Evaluation of zygomatic bone region for placement of quad zygomatic implants using CBCT in postmenopausal women

2021 ◽  
Vol 7 (2) ◽  
pp. 48-53
Author(s):  
Neelam Manoj Vaibhav ◽  
Ramesh Amirisetty ◽  
Rajesh Nichenametla ◽  
Gonabhavi Siri Chandana ◽  
Santhi Prathyusha M ◽  
...  

Insufficient height and width of the alveolar ridge at the implant site remains with inadequate bone volume following extraction in older age people especially in postmenopausal women. Postmenopausal women are susceptible to primary osteoporosis where more bone resorption than formation is seen resulting in decreased bone mass. Hence the present study aims to evaluate the zygomatic bone region for placement of quad zygomatic implants using CBCT.: A total of 120 CBCT images of female patients who were between the age group of 45 yrs to 65 yrs were taken.

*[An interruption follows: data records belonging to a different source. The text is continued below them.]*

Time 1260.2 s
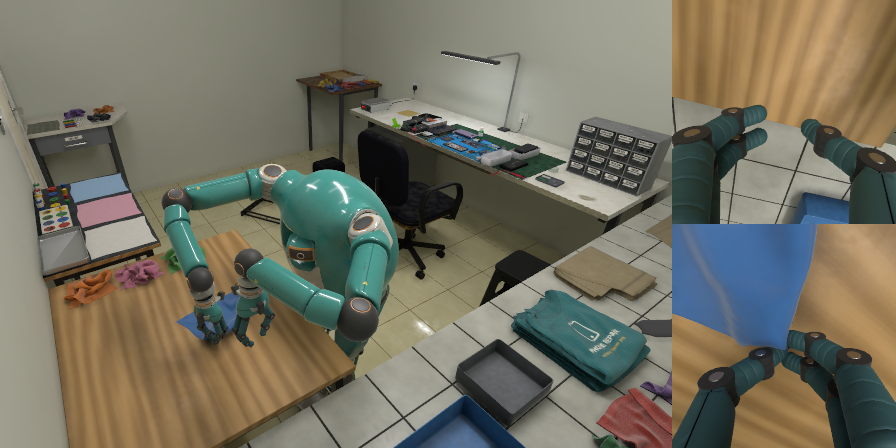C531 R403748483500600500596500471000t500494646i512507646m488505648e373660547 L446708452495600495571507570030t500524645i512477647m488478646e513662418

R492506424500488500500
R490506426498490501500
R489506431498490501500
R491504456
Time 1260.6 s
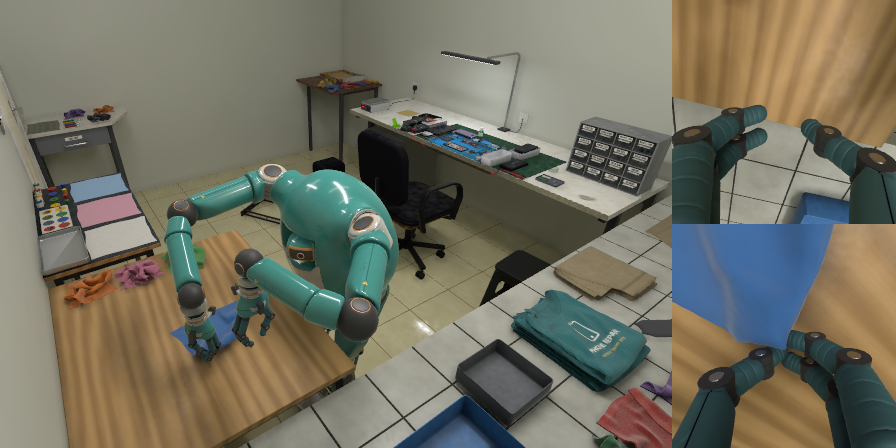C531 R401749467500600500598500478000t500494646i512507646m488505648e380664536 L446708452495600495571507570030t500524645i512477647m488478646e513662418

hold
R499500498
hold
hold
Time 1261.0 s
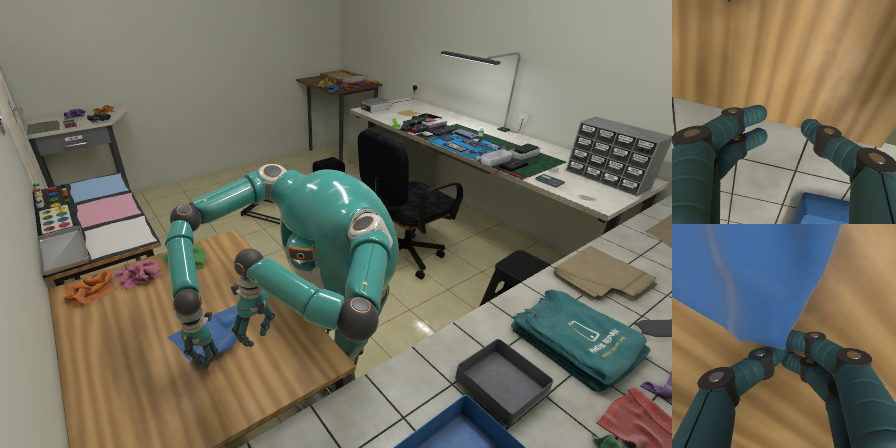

The zygomatic bone was evaluated for pneumatisation zones and thickness of zygomatic bone at three different regions i.e., superior, middle and inferior at nine points on zygoma bone along with bone to implant contact (BIC) region using virtual software. The largest thickness in the superior, middle and inferior regions were at Point A2(8.01+/-2.10 mm), Point B2 (7.01+/-1.62 mm), and Point C1 (6.65+/-1.64 mm), respectively. The virtually placed implants at Point A3 (15.92+/-4.16 mm) and Point B2 (12.02+/-3.62 mm) had the highest BICs. : To obtain the largest BICs, results suggested that the posterosuperior region (Point A3) and the centre of zygoma (Point B1) were the optimal places for the placement of quad zygomatic implants.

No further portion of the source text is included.